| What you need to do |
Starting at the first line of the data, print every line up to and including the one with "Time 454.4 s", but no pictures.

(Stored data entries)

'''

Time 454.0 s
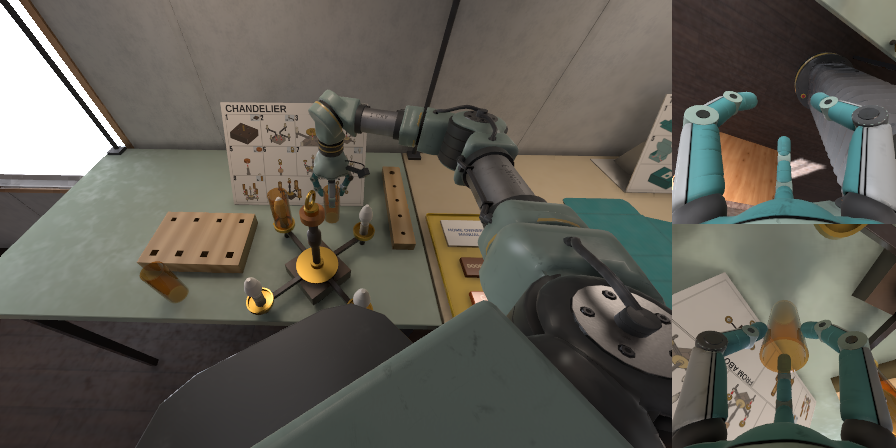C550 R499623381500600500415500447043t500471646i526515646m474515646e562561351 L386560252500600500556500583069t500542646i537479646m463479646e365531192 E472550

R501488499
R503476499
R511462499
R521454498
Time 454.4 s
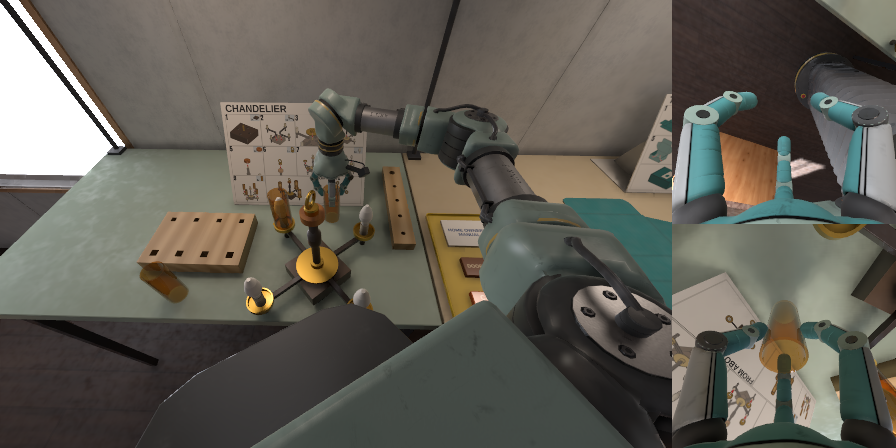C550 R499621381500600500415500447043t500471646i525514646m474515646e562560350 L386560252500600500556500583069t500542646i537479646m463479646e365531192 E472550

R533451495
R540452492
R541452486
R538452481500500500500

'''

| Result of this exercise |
Time 454.0 s
C550 R499623381500600500415500447043t500471646i526515646m474515646e562561351 L386560252500600500556500583069t500542646i537479646m463479646e365531192 E472550

R501488499
R503476499
R511462499
R521454498
Time 454.4 s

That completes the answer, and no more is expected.